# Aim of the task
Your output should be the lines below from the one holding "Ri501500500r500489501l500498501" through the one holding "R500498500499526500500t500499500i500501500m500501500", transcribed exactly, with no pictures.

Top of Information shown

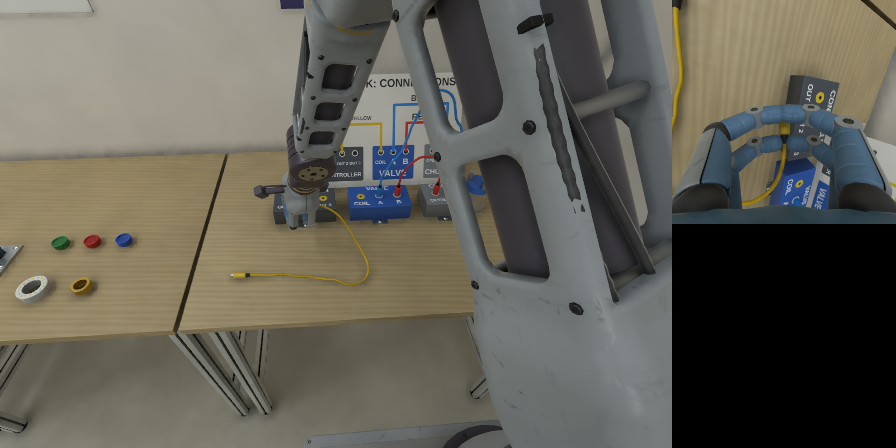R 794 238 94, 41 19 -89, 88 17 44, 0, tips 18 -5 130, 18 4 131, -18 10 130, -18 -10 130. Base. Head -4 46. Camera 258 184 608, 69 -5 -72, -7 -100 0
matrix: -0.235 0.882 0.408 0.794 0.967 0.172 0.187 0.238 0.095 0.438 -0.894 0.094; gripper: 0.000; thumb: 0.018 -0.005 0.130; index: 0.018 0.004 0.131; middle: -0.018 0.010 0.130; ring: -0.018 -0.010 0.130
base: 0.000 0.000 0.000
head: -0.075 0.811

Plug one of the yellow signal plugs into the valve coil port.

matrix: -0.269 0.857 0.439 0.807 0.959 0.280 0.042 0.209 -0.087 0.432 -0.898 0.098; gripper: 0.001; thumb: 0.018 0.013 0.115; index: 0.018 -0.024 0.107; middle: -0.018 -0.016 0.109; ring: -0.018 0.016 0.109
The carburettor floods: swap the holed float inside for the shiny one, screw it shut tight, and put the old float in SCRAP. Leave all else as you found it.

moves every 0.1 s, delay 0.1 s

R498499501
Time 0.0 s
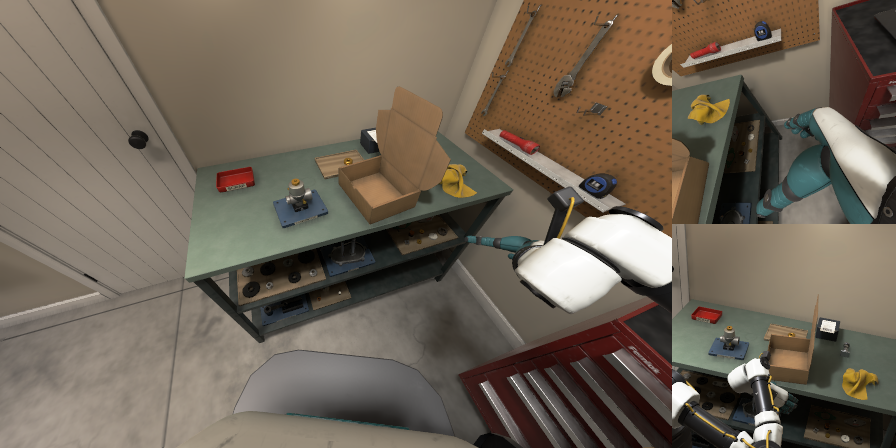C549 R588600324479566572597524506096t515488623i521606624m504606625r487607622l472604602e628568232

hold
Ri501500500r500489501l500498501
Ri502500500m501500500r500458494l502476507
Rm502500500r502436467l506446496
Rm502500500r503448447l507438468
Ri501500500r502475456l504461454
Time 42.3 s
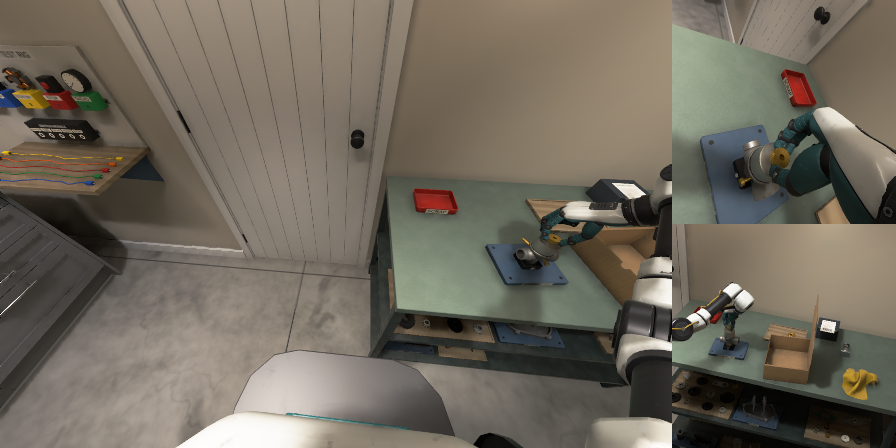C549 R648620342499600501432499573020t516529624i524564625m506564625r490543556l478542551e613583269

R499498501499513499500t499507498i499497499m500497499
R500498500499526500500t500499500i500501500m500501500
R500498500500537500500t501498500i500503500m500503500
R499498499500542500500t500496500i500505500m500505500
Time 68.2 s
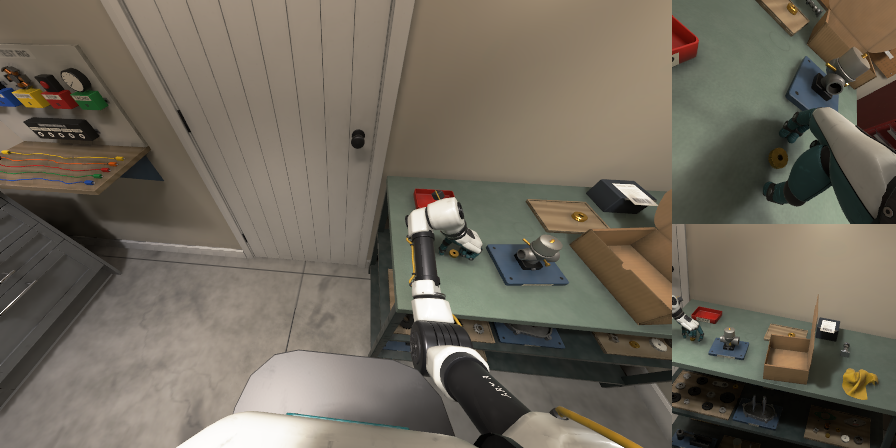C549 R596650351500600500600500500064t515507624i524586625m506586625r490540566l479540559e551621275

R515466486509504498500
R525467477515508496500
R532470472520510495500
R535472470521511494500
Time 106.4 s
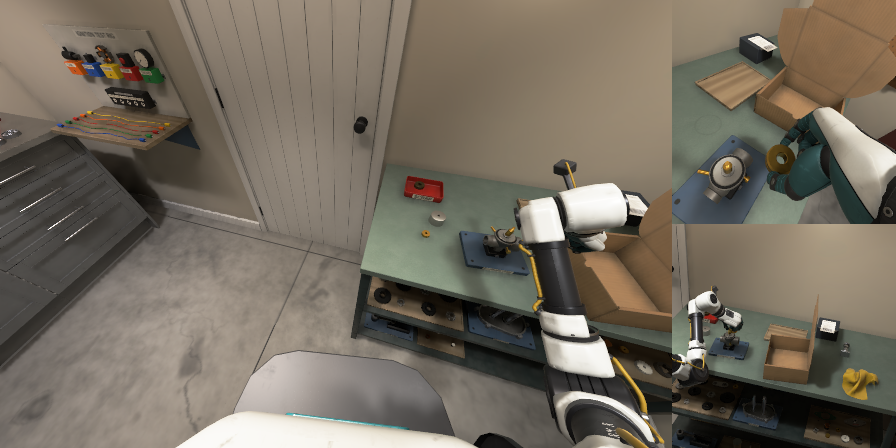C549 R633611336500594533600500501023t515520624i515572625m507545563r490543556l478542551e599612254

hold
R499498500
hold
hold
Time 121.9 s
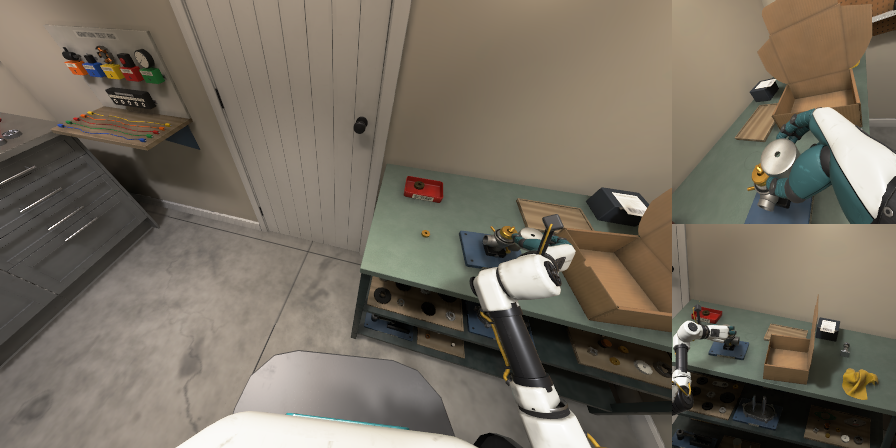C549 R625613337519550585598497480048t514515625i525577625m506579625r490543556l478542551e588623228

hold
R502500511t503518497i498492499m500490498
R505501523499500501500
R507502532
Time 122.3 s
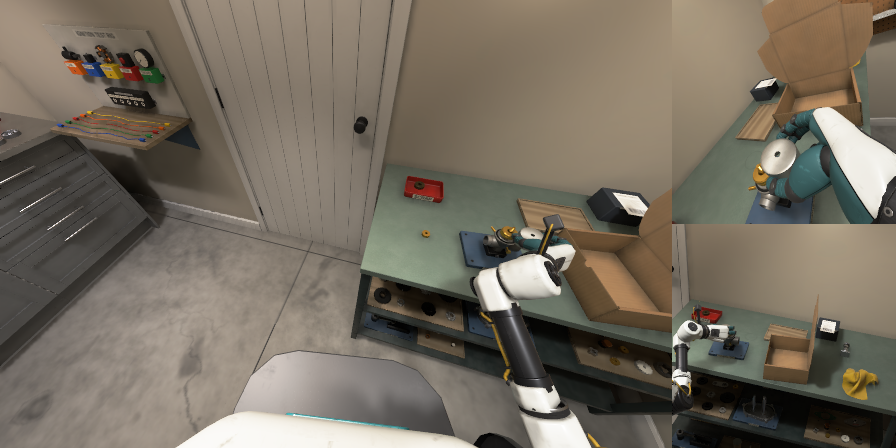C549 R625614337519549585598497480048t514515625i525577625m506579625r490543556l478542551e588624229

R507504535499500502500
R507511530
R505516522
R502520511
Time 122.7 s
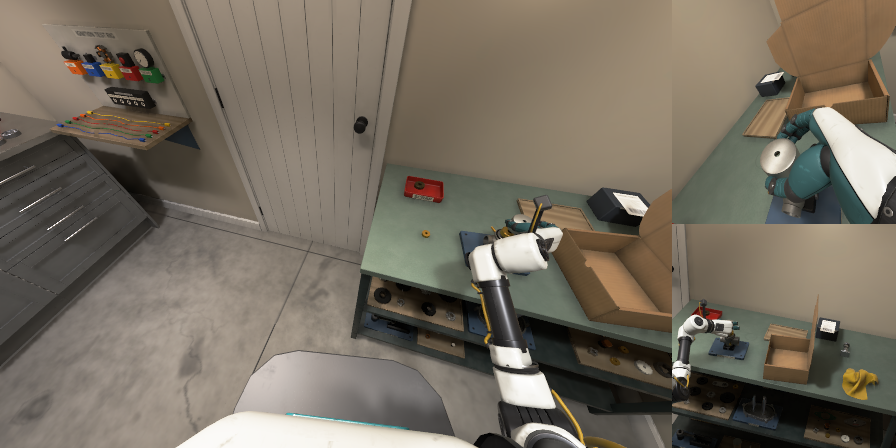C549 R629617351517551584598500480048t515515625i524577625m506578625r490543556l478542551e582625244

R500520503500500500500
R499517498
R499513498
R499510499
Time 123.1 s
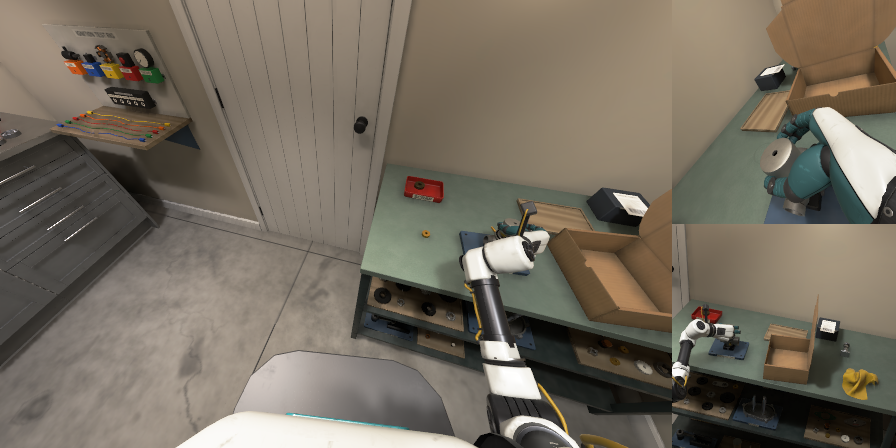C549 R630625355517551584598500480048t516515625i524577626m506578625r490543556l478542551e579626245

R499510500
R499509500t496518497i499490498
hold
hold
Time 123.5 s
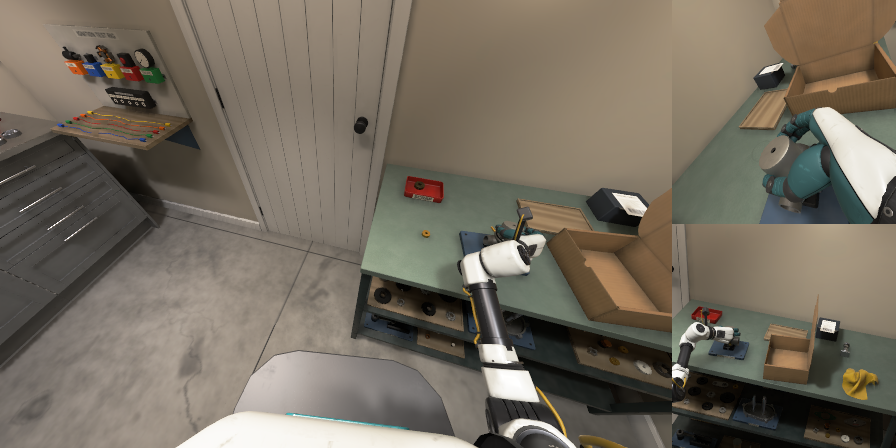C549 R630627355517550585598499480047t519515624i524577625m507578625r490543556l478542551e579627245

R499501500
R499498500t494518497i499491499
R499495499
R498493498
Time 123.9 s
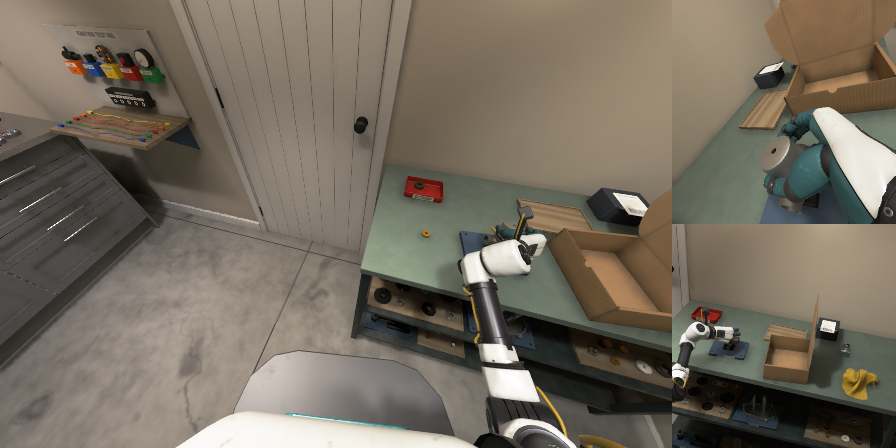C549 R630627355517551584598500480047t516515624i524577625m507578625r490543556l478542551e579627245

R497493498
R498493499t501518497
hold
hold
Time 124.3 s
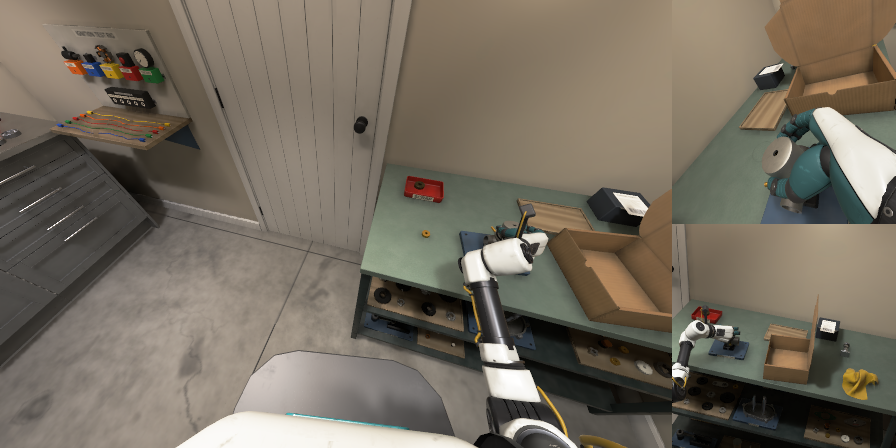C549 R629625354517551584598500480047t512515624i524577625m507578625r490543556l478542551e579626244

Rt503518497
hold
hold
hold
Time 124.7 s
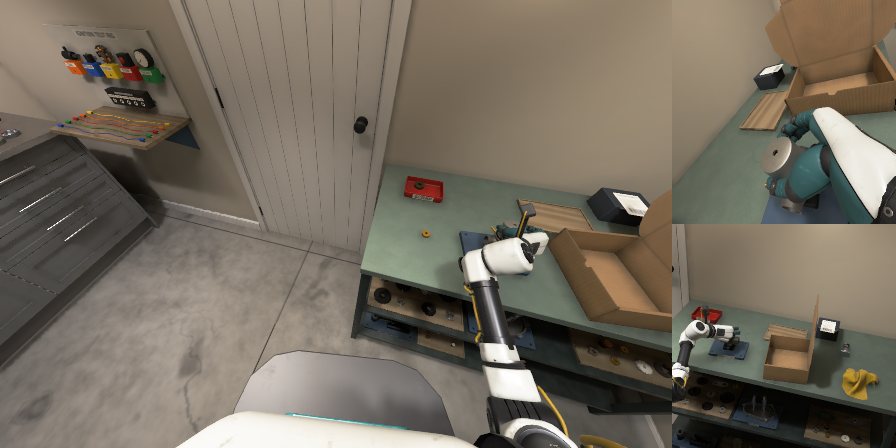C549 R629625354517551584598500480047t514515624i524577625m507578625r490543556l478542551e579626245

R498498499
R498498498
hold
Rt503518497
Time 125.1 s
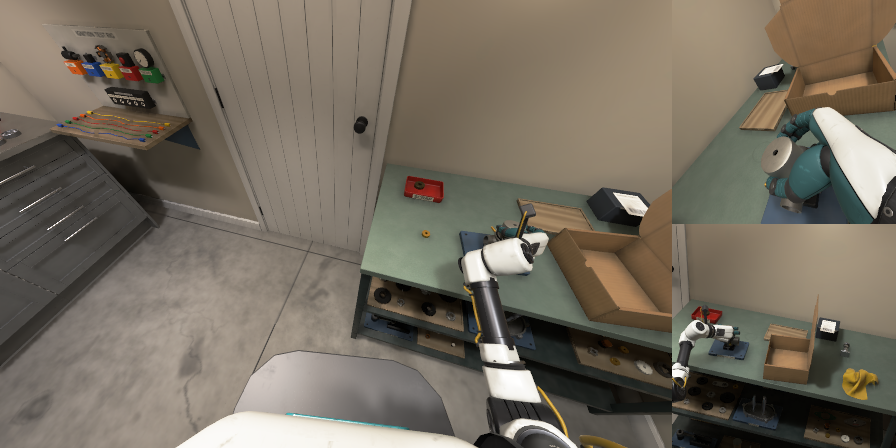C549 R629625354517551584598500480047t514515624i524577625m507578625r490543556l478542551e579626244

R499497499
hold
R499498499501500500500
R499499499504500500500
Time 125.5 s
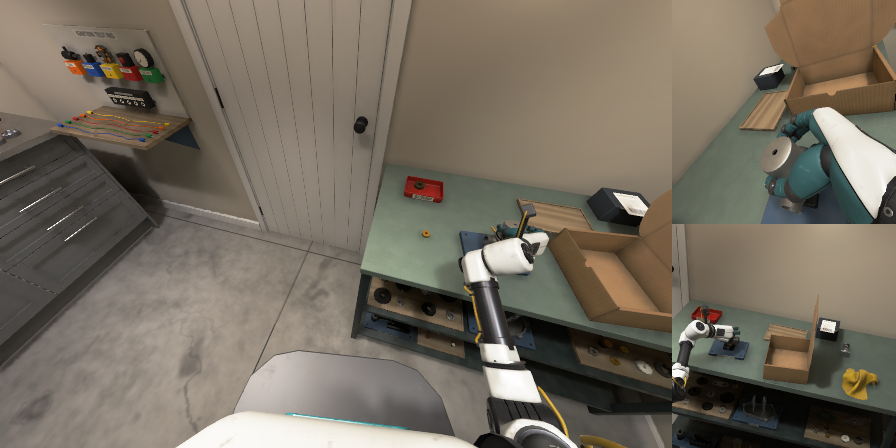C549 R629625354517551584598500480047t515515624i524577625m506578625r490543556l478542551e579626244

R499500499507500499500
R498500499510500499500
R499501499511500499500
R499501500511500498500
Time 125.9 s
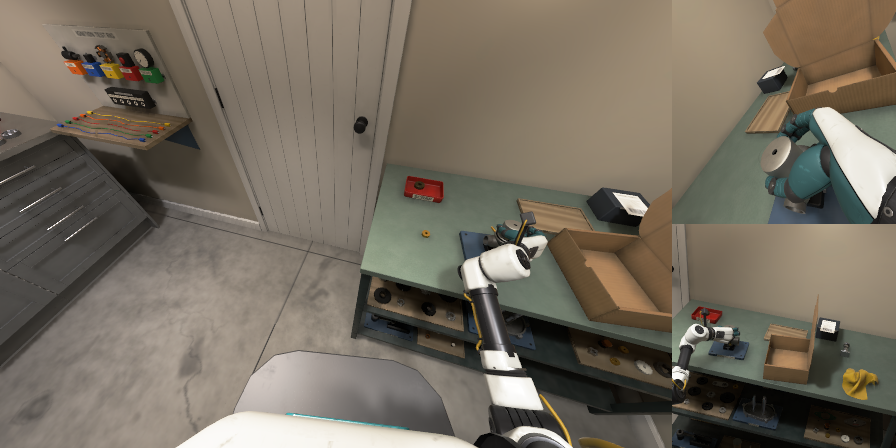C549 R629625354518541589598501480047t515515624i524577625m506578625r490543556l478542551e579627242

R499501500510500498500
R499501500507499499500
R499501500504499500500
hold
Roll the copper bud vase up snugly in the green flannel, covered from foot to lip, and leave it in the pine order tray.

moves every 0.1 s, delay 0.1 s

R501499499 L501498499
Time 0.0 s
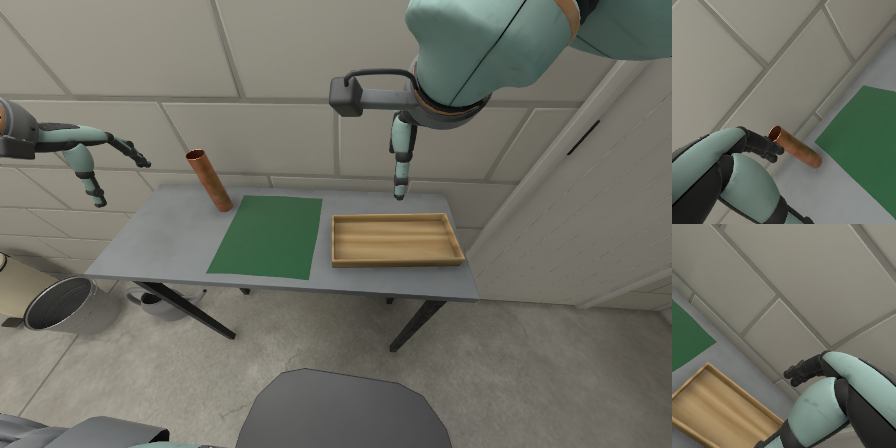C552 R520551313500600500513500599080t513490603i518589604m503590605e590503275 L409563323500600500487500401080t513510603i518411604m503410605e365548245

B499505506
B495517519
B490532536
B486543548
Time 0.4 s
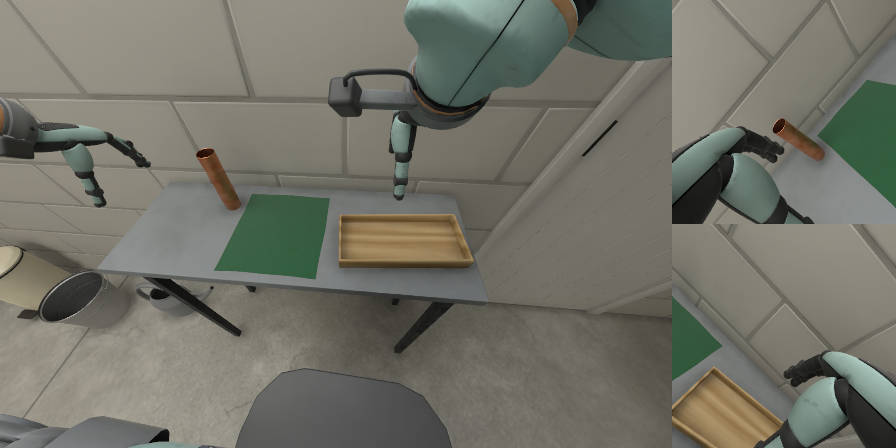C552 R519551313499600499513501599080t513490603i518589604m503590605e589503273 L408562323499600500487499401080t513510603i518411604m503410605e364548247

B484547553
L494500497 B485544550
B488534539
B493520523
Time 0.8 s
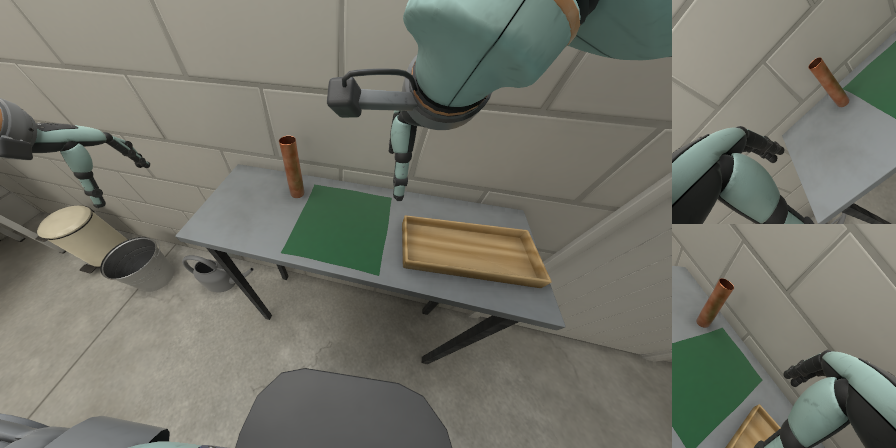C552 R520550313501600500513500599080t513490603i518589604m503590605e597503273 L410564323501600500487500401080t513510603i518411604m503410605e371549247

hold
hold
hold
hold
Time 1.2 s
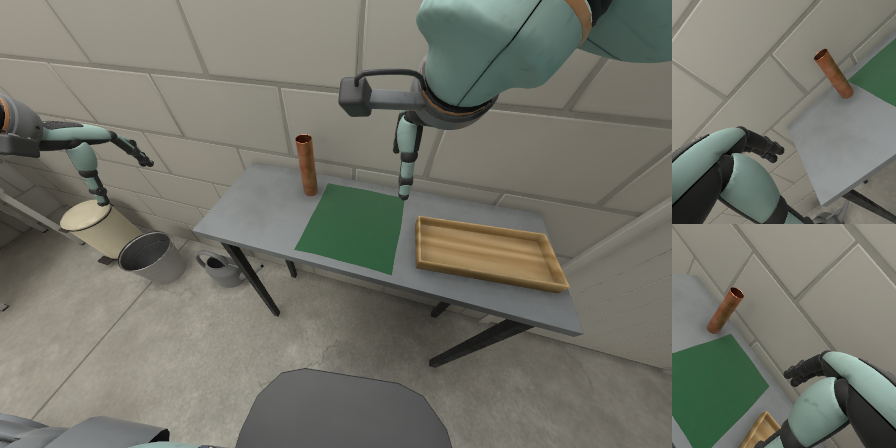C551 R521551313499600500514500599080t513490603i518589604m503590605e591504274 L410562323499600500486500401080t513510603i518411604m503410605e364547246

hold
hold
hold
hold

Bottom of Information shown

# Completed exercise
Ri501500500r500489501l500498501
Ri502500500m501500500r500458494l502476507
Rm502500500r502436467l506446496
Rm502500500r503448447l507438468
Ri501500500r502475456l504461454
Time 42.3 s
C549 R648620342499600501432499573020t516529624i524564625m506564625r490543556l478542551e613583269

R499498501499513499500t499507498i499497499m500497499
R500498500499526500500t500499500i500501500m500501500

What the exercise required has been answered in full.